The council wants to cut the administrative burden on companies. The present system of franchising is risky and involves companies in excessive administrative costs. The quality assurance of small providers and employers should be carried out by consortia of providers or by the TECs.

All the different inspectorates in post-16 education and training should work to a compatible framework based on self-assessment and there should be a shared training and registration of inspectors. Inspection services need to be quite independent of funding bodies; the method of funding influences the learning outcome and should itself be the subject of scrutiny and criticism.

* THE TUC supports a national funding and planning body, bringing together the funds distributed by the Further Education Funding Council and the training and enterprise councils. It should be a non-departmental public body, and work closely with the Higher Education Funding Council.

New funding arrangements must not harm schools, and there should be a levelling up of 16-19 provision. The new body could also assume responsibility for the Government's National Skills Strategy, and could provide funding at institutional, sectoral or regional level for Modern Apprenticeships, National Traineeships and other job development schemes.

The TUC wants an integrated system of national inspection to replace the three existing bodies but insists it must be at arm's length to preserve its independence.

The national body will need to be informed of the skill and learning needs of the regional labour market. "It would make sense if Regional Development Agencies assumed some direct responsibility for post-16 provision or at the very least share responsibility for such provision with any new regional funding arm of the national body."

The TUC supports the lifelong learning partnerships currently being developed and says they will lead to much greater collaboration between post-16 providers. Partnerships need to subsume other local partnerships rather than be additional to them. Employers and unions should be included as well as colleges, local authorities, the careers and youth services.

There would remain a strong case for local agencies with a contractual role with the national body to help deliver local learning plans. This TEC role needs to be assumed by such agencies, says the TUC.

* THE National Institute of Adult Continuing Education wants an umbrella body to plan lifelong learning. In its final submission it proposes a tripartite committee structure under the national body, each responsible for its own core funding.

The three funding streams would be: work-placed learning; formally organised education and training in mainstream FE; and community education, including the youth service.
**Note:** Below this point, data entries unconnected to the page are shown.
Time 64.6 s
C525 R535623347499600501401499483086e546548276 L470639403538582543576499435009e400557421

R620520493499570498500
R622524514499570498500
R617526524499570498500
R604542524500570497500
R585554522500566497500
NIACE director Alan Tuckett told a conference in Leicester last week: "Local government has not had a good decade and too many councillors still think of adult education as discretionary. But it would be wrong to shift resources from local government because of its capacity for economic regeneration and joined-up policy with arts, libraries, museums and social services.

"We are convinced that effective strategies for widening participation and achievement rely on the effective engagement of multi-purpose local democratic bodies. However, that engagement must be effective."

To ensure that local authorities provided an effective community education service, the funding would be ring-fenced and a standard of spending would be set at the average of the top 25 per cent of authorities in terms of pounds per adult. Local authorities would also be responsible for meeting the Government's participation target for adult learning.

Mr Tuckett said most of his members wanted to give the new lifelong learning partnerships a key regulatory and advisory role. They would be co-ordinated by the local authority and serviced by its staff. At regional level lifelong learning partnerships would be serviced by the FEFC regional offices. Any college, adult centre or voluntary body should be able to bid for funds in any of the core streams.